Station Casinos, which is partially owned by Red Rock Resorts (NASDAQ: RRR), recently acquired the Palms Resorts and Casino for $313 million to increase its Las Vegas exposure to 20 resorts, and Boyd Gaming (NYSE: BYD) recently bought the Aliante Casino for $380 million to bring its position to 10 properties. What do these companies see off the Strip?
The vibrant gaming world off the Las Vegas Strip
Most people who don't live in Las Vegas probably don't realize what a big business the locals market is for gaming companies. In the past 12 months, $2.8 billion has been won by casinos in Clark County that aren't on the Strip or in downtown Las Vegas. That's up 5.6% from 2011, which isn't a lot of growth, but it's something.
It's these casinos that Boyd Gaming and Red Rock Resorts own and continue to acquire. And the logic behind the acquisitions is easy to see when you look at what they're paying and the alternatives on the Las Vegas Strip.
A lower risk than the Strip
We're seeing local and regional gaming companies stay out of the Las Vegas Strip because they can take smaller bets elsewhere. I mentioned above that the Palms (just off-Strip) cost Red Rock Resorts $313 million while Aliante cost Boyd $380 million. This is in comparison to Boyd's former plan to build the Echelon Resort on the Las Vegas Strip for $4 billion pre-financial collapseSmaller bets are a little easier for companies to stomach.
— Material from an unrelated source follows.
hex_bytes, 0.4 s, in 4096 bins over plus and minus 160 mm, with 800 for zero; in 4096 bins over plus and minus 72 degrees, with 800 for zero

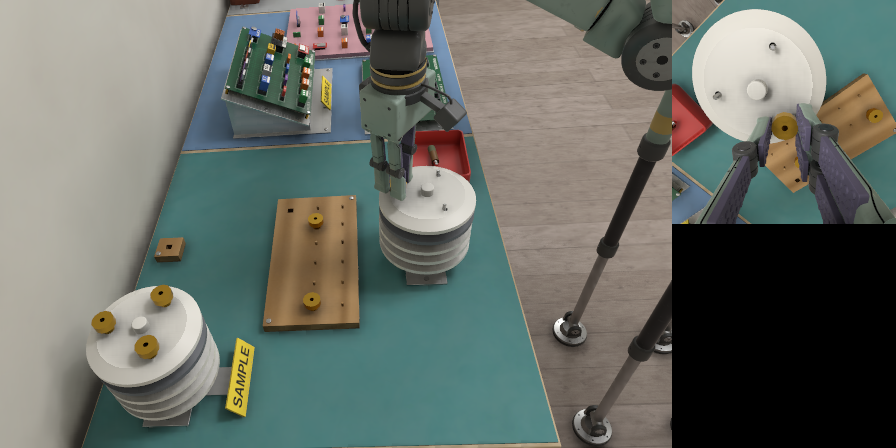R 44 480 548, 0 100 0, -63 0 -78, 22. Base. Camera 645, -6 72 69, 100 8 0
Not only are these properties cheaper than being on the Strip, they're selling for cheap as well. It cost around $865 million to build the two hotel towers at the Palms, and Red Rock is paying just over a third of that price.
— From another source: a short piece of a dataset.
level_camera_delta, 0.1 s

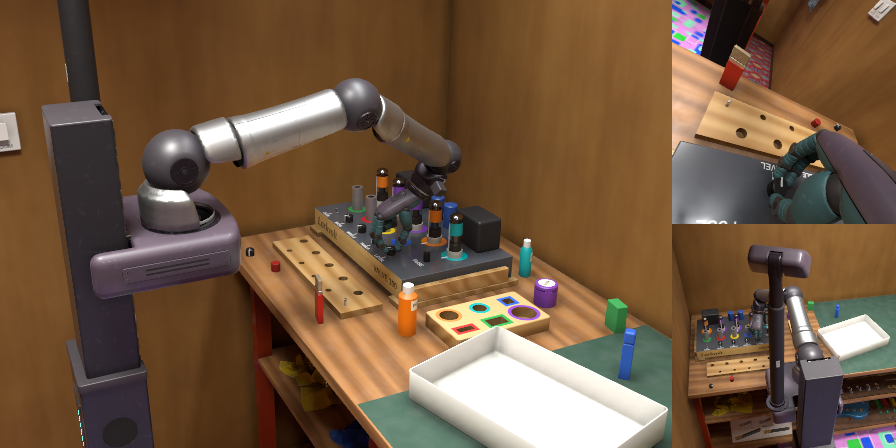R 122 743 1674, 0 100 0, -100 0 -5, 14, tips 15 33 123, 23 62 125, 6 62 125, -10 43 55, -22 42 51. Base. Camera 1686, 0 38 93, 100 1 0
M Resort went through a similar decline in value shortly after being built. The resort cost $1 billion to complete, but Penn National Gaming (NASDAQ: PENN) bought it for $23 million. Combined with Tropicana, acquired for $360 million, the two resorts generated most of the west segment's $68.5 million in EBITDA last year. That's nearly a 12% EBITDA return on investment even before a full year of Tropicana's operations, which is great for the gaming industry.
The secret gaming investment in Las Vegas
The Las Vegas Strip gets a vast majority of the attention in Las Vegas gaming, but off the Strip there are still opportunities for investors, and they may be a better value than their larger competitors. Boyd Gaming, Red Rock Resorts, and Penn National Gaming are three of the power players in the Las Vegas locals market, and given the $2.8 billion that's spent in casinos in Clark County outside of the Strip and downtown, there's a lot of opportunity for all three to generate solid returns for investors.
A secret billion-dollar stock opportunity The world's biggest tech company forgot to show you something, but a few Wall Street analysts and the Fool didn't miss a beat: There's a small company that's powering their brand-new gadgets and the coming revolution in technology. And we think its stock price has nearly unlimited room to run for early in-the-know investors! To be one of them, just click here.
Travis Hoium owns shares of Wynn Resorts. The Motley Fool is short Caesars Entertainment. Try any of our Foolish newsletter services free for 30 days. We Fools may not all hold the same opinions, but we all believe that considering a diverse range of insights makes us better investors. The Motley Fool has a disclosure policy.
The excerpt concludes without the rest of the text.